I am unable to provide a sample that can reproduce the error. Unless I can
reconstruct something out of the core dumps I have - but I may need some
guidance on how to do that.
(gdb) bt
#0 0x08338083 in mp_decode_layer1 (s=0xa94707a0, samples=0x98b00040,
buf=<value optimized out>, buf_size=256) at
/opt/icecast/src/ffmpeg/libavcodec/get_bits.h:285
#1 mp_decode_frame (s=0xa94707a0, samples=0x98b00040, buf=<value
optimized out>, buf_size=256) at
/opt/icecast/src/ffmpeg/libavcodec/mpegaudiodec.c:1715
#2 0x08339bb7 in decode_frame (avctx=0x9a8e3c0, data=0x98b00040,
data_size=0xacb3f5c, avpkt=0xb48b7228) at
/opt/icecast/src/ffmpeg/libavcodec/mpegaudiodec.c:1816
#3 0x0841588e in avcodec_decode_audio3 (avctx=0x9a8e3c0,
samples=0x98b00040, frame_size_ptr=0xacb3f5c, avpkt=0x2) at
/opt/icecast/src/ffmpeg/libavcodec/utils.c:839
#4 0x08066c00 in ffmpegFetchDecodeResampleReencodeNext (ff=0xacb3f48,
source=0xb710fe80) at ../../icecast/src/ffmpegIntegration.c:359
#5 0x08059d46 in source_main (source=0xb710fe80, ff=0xacb3f48) at
../../icecast/src/source.c:736
#6 0x080559b4 in start_ffmpegrelay_stream (arg=0x98f4138) at
../../icecast/src/slave.c:390
#7 0x08072fb8 in _start_routine (arg=0xb1037238) at
../../../icecast/src/thread/thread.c:660
#8 0x008f1832 in start_thread () from /lib/libpthread.so.0
#9 0x0083146e in clone () from /lib/libc.so.6
(gdb) disass $pc-32 $pc+32
Dump of assembler code from 0x8338063 to 0x83380a3:
0x08338063 <mp_decode_frame+1539>: xchg %eax,%ebp
0x08338064 <mp_decode_frame+1540>: add %al,(%eax)
0x08338066 <mp_decode_frame+1542>: add %cl,0xa82484(%ebx)
0x0833806c <mp_decode_frame+1548>: add %al,(%eax)
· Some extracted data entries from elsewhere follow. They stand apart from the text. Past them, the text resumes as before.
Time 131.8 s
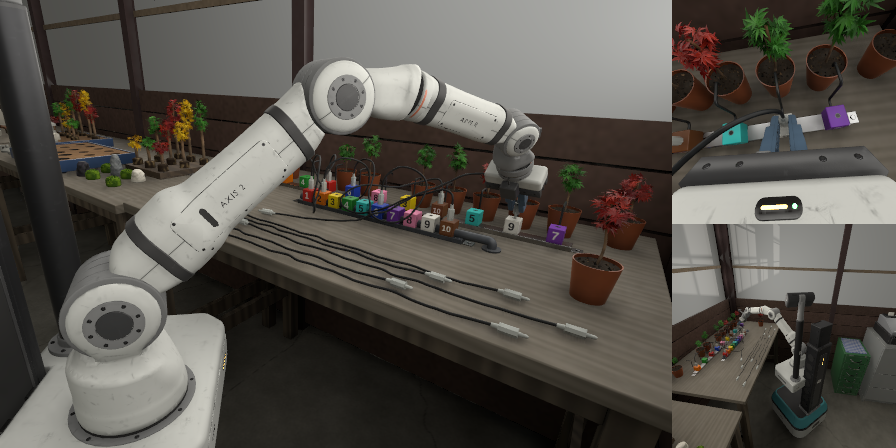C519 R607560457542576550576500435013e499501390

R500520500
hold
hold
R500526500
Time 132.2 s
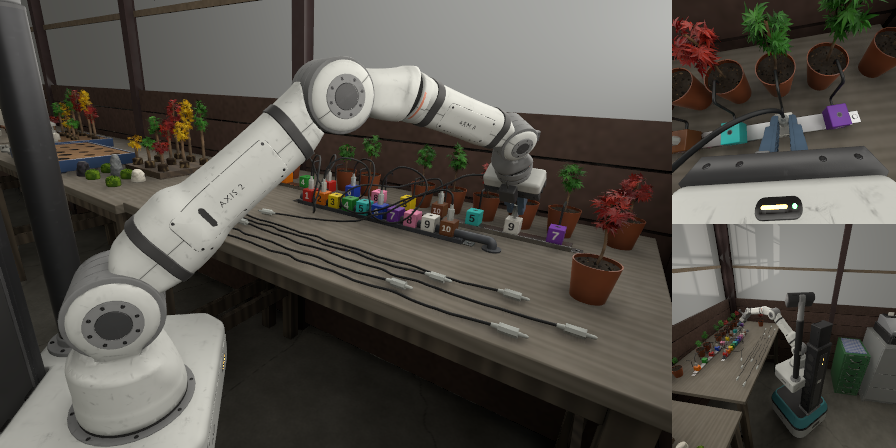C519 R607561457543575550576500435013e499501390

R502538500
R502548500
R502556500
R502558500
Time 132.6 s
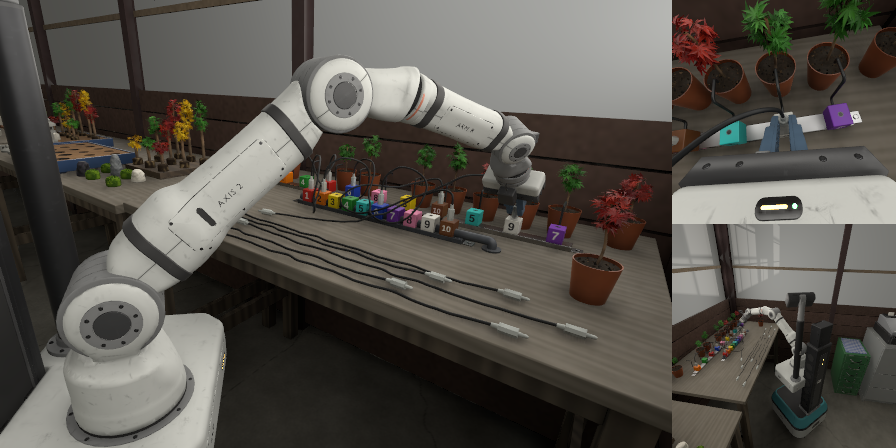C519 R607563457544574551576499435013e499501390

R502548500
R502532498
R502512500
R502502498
0x0833806e <mp_decode_frame+1550>: movzbl %cl,%edi
0x08338071 <mp_decode_frame+1553>: lea 0x1(%edi),%ebp
0x08338074 <mp_decode_frame+1556>: mov 0x8(%eax),%esi
0x08338077 <mp_decode_frame+1559>: mov (%eax),%eax
0x08338079 <mp_decode_frame+1561>: mov %esi,%edx
0x0833807b <mp_decode_frame+1563>: mov %esi,%ecx
0x0833807d <mp_decode_frame+1565>: shr $0x3,%edx
0x08338080 <mp_decode_frame+1568>: and $0x7,%ecx
0x08338083 <mp_decode_frame+1571>: mov (%eax,%edx,1),%ebx
0x08338086 <mp_decode_frame+1574>: mov 0xa8(%esp),%eax
0x0833808d <mp_decode_frame+1581>: mov 0xf4(%esp),%edx
0x08338094 <mp_decode_frame+1588>: bswap %ebx
0x08338096 <mp_decode_frame+1590>: shl %cl,%ebx
0x08338098 <mp_decode_frame+1592>: mov %ebp,%ecx
0x0833809a <mp_decode_frame+1594>: add %esi,%ebp
0x0833809c <mp_decode_frame+1596>: neg %ecx
0x0833809e <mp_decode_frame+1598>: mov %ebp,0x8(%eax)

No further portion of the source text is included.